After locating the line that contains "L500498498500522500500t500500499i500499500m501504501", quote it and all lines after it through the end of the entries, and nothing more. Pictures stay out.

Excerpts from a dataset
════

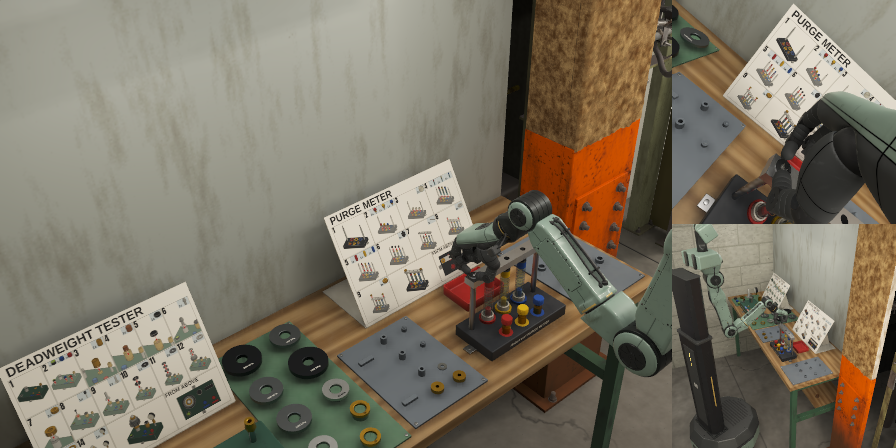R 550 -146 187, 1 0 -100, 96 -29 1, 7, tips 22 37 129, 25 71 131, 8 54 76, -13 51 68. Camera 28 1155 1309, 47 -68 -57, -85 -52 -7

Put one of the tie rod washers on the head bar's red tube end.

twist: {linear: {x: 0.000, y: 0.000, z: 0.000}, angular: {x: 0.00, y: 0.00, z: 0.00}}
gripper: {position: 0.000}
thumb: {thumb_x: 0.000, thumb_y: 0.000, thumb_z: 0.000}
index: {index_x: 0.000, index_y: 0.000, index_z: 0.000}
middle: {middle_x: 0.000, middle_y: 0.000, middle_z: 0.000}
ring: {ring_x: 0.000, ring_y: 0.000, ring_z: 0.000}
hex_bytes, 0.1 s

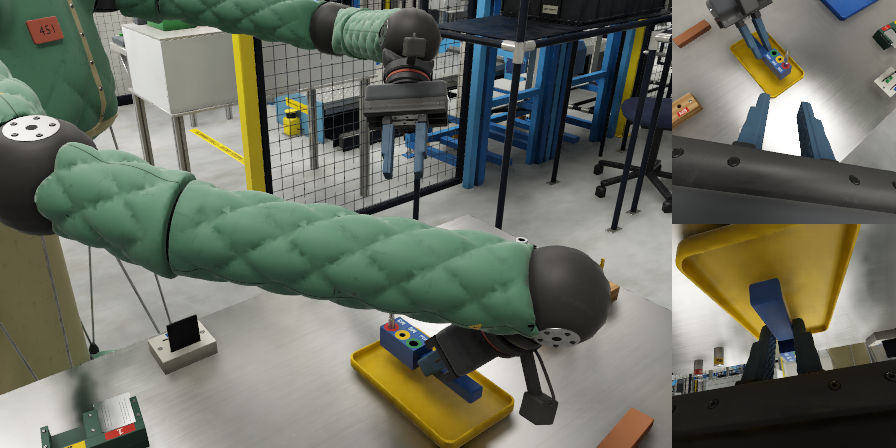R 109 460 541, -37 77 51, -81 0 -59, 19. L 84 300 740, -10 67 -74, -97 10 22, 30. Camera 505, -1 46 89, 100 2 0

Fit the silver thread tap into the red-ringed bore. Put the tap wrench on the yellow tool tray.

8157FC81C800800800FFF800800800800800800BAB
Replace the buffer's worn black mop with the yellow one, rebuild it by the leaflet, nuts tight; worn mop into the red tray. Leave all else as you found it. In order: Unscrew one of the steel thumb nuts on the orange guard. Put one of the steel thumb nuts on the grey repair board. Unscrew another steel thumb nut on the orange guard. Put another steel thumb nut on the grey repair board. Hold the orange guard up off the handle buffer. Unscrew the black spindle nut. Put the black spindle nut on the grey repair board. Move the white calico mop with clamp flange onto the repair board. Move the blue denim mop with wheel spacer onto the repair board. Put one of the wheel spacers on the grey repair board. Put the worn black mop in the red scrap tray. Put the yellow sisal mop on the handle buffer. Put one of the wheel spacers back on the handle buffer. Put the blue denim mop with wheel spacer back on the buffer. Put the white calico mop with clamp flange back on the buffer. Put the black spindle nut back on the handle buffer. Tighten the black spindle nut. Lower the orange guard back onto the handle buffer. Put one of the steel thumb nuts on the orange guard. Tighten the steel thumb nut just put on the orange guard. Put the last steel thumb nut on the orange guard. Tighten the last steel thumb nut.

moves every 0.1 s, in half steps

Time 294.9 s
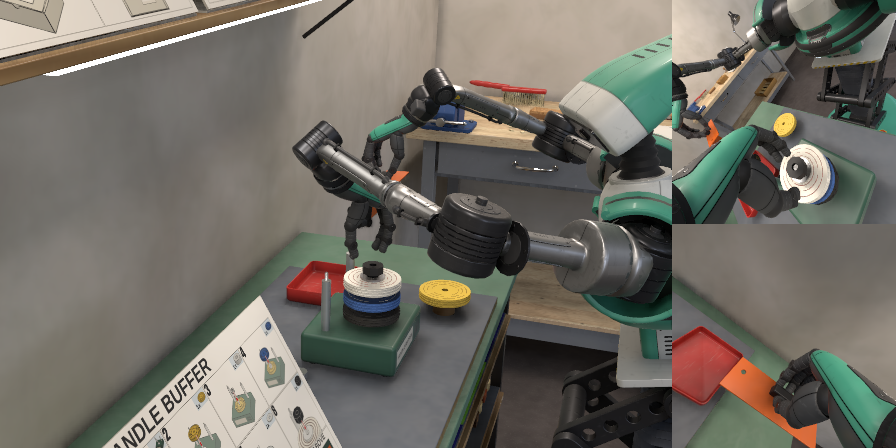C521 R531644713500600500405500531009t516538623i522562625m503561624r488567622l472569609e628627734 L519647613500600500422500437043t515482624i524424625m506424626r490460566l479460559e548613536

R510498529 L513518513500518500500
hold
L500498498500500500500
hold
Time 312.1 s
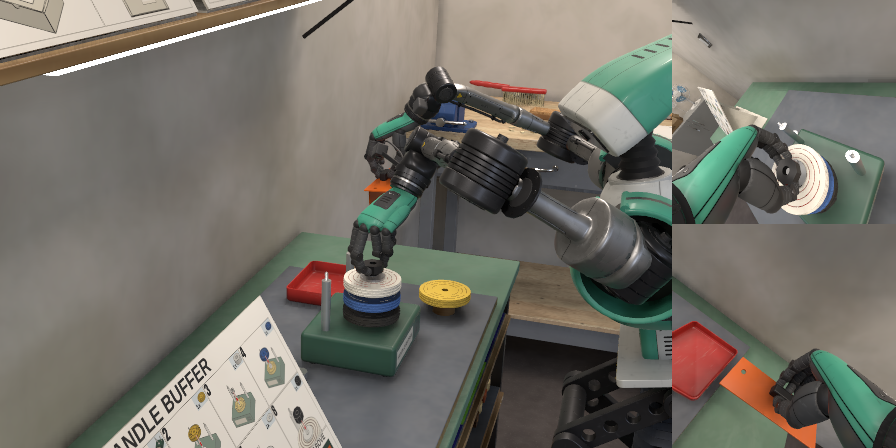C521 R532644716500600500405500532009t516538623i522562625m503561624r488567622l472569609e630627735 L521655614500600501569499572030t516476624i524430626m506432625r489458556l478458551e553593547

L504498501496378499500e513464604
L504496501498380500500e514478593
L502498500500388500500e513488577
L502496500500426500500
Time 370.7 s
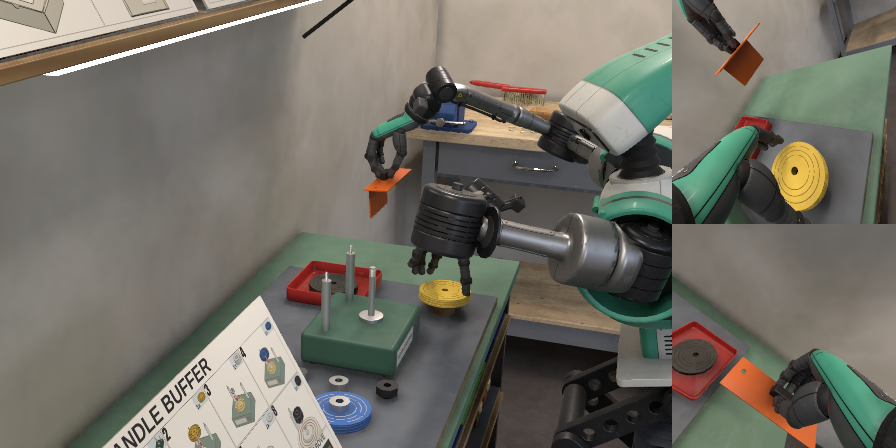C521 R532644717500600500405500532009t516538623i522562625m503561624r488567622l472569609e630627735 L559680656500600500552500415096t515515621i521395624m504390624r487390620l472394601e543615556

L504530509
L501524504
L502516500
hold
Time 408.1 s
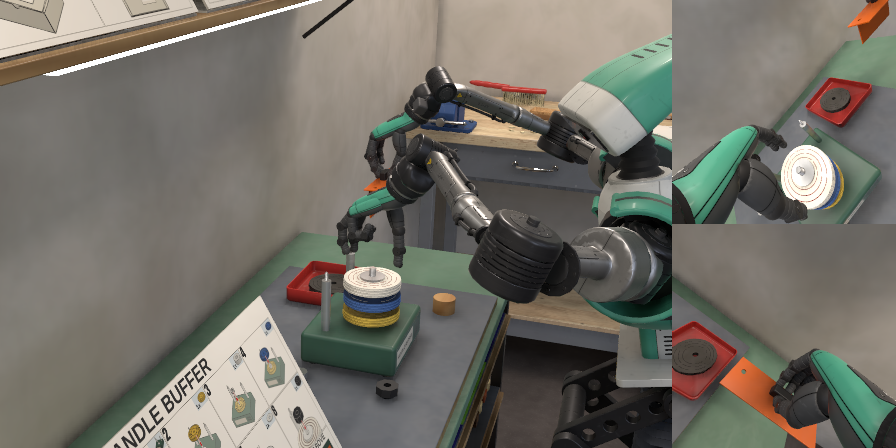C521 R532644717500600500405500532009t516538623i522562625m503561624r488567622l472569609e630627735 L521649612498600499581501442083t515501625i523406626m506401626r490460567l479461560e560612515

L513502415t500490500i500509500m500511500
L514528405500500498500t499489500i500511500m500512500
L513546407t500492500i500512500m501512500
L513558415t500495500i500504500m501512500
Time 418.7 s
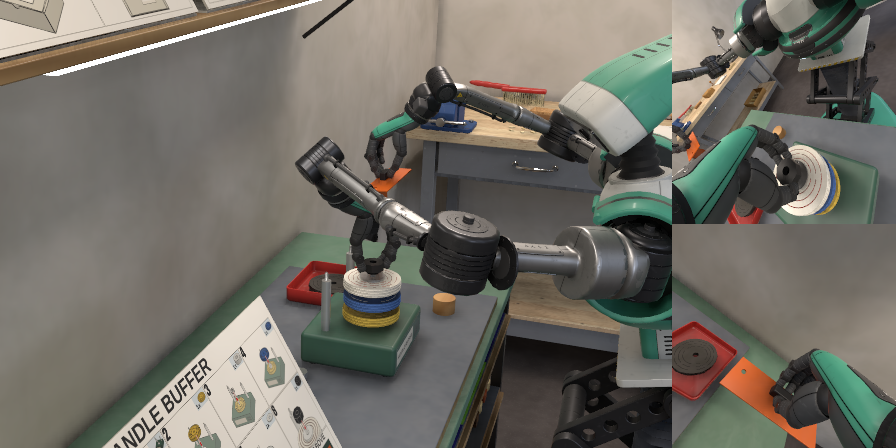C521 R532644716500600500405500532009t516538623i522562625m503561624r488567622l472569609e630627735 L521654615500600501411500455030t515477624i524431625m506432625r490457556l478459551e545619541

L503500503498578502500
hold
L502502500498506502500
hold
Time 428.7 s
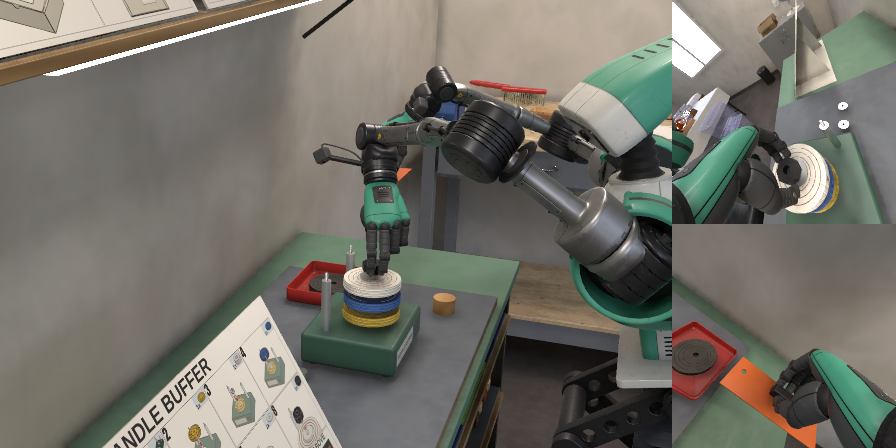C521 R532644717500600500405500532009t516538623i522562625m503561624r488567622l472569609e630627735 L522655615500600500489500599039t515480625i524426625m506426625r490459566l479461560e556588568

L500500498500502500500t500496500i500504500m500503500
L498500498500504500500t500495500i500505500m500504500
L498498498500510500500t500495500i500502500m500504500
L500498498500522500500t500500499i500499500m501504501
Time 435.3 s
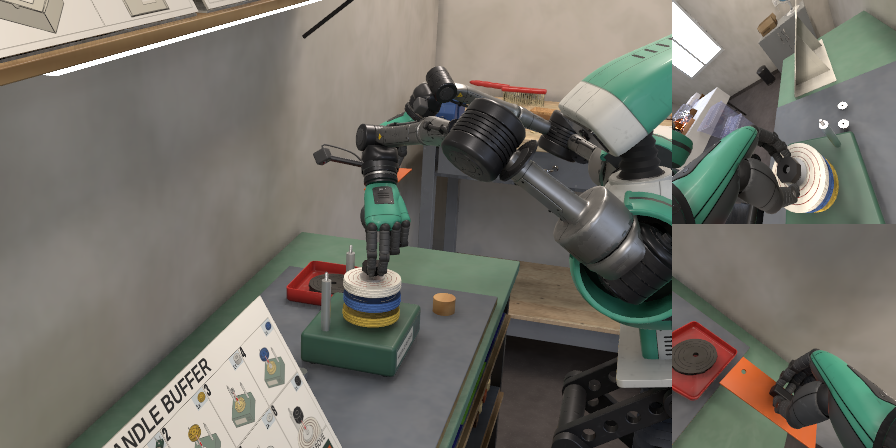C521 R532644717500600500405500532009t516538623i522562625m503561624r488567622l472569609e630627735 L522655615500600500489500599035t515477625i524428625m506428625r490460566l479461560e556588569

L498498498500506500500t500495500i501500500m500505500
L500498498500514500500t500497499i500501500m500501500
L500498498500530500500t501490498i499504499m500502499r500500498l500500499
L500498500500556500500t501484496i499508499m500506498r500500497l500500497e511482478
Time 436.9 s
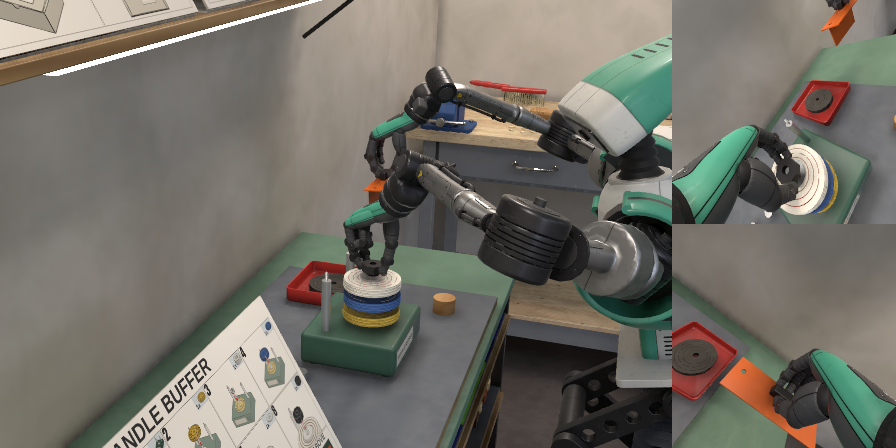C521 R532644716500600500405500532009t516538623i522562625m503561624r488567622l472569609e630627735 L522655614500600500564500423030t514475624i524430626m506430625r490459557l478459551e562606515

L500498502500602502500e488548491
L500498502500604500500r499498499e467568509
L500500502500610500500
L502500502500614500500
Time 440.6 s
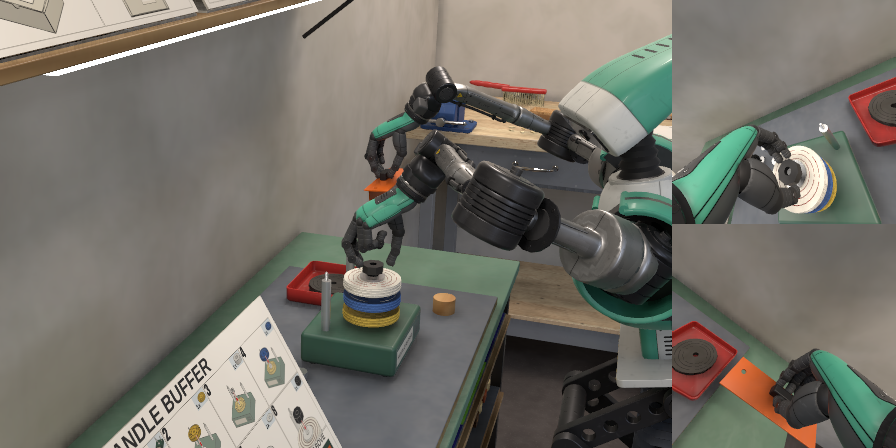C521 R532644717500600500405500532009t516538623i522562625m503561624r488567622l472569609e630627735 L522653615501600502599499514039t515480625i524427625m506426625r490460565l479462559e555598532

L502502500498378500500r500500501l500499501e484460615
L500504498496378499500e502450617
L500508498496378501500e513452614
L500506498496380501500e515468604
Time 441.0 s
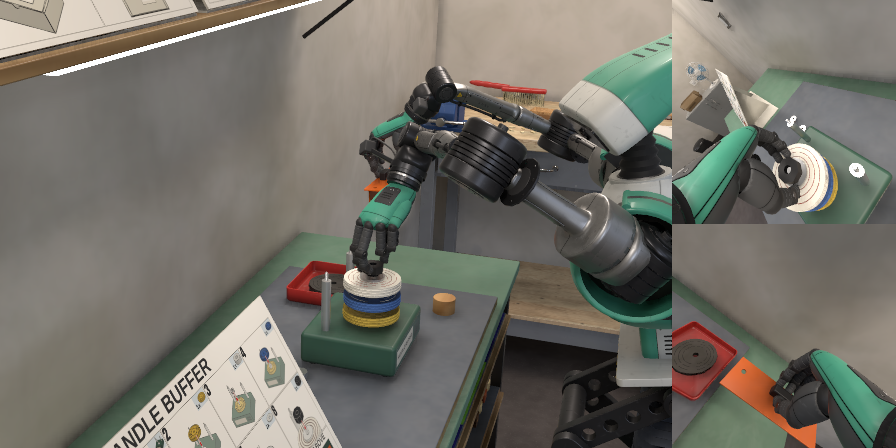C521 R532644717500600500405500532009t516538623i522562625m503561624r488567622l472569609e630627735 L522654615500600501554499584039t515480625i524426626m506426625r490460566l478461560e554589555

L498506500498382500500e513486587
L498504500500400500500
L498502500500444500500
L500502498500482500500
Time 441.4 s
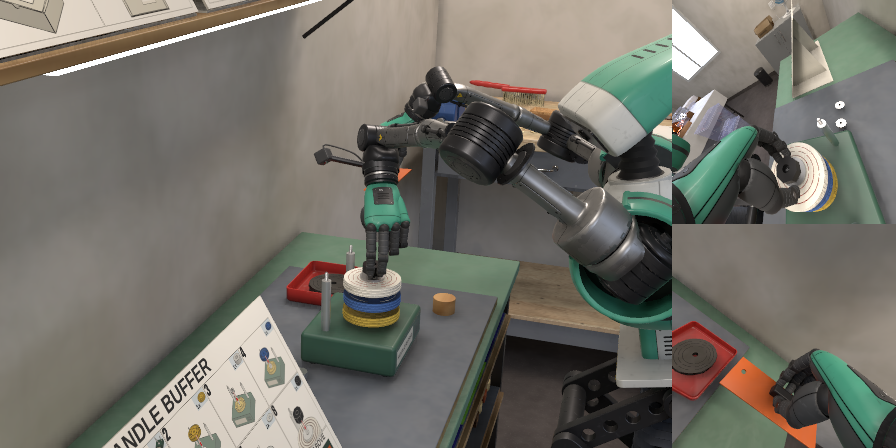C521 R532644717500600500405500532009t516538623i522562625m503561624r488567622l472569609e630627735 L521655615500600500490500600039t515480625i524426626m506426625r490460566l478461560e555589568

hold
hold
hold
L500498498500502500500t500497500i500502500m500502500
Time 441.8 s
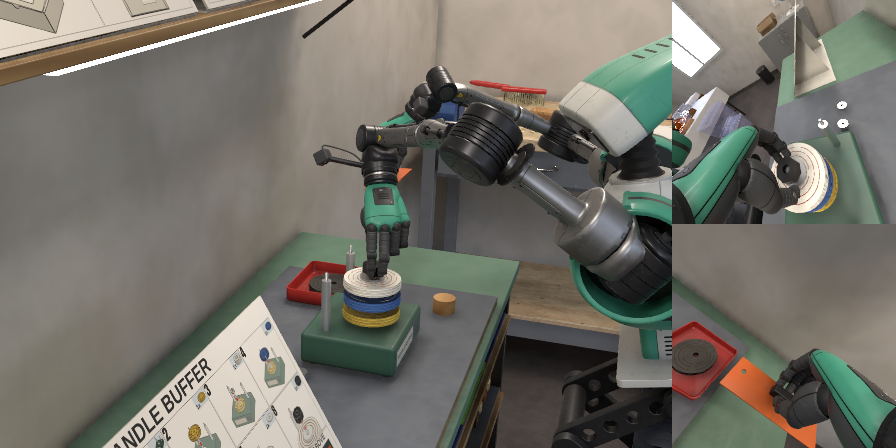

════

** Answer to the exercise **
L500498498500522500500t500500499i500499500m501504501
Time 435.3 s
C521 R532644717500600500405500532009t516538623i522562625m503561624r488567622l472569609e630627735 L522655615500600500489500599035t515477625i524428625m506428625r490460566l479461560e556588569

L498498498500506500500t500495500i501500500m500505500
L500498498500514500500t500497499i500501500m500501500
L500498498500530500500t501490498i499504499m500502499r500500498l500500499
L500498500500556500500t501484496i499508499m500506498r500500497l500500497e511482478
Time 436.9 s
C521 R532644716500600500405500532009t516538623i522562625m503561624r488567622l472569609e630627735 L522655614500600500564500423030t514475624i524430626m506430625r490459557l478459551e562606515

L500498502500602502500e488548491
L500498502500604500500r499498499e467568509
L500500502500610500500
L502500502500614500500
Time 440.6 s
C521 R532644717500600500405500532009t516538623i522562625m503561624r488567622l472569609e630627735 L522653615501600502599499514039t515480625i524427625m506426625r490460565l479462559e555598532

L502502500498378500500r500500501l500499501e484460615
L500504498496378499500e502450617
L500508498496378501500e513452614
L500506498496380501500e515468604
Time 441.0 s
C521 R532644717500600500405500532009t516538623i522562625m503561624r488567622l472569609e630627735 L522654615500600501554499584039t515480625i524426626m506426625r490460566l478461560e554589555

L498506500498382500500e513486587
L498504500500400500500
L498502500500444500500
L500502498500482500500
Time 441.4 s
C521 R532644717500600500405500532009t516538623i522562625m503561624r488567622l472569609e630627735 L521655615500600500490500600039t515480625i524426626m506426625r490460566l478461560e555589568

hold
hold
hold
L500498498500502500500t500497500i500502500m500502500
Time 441.8 s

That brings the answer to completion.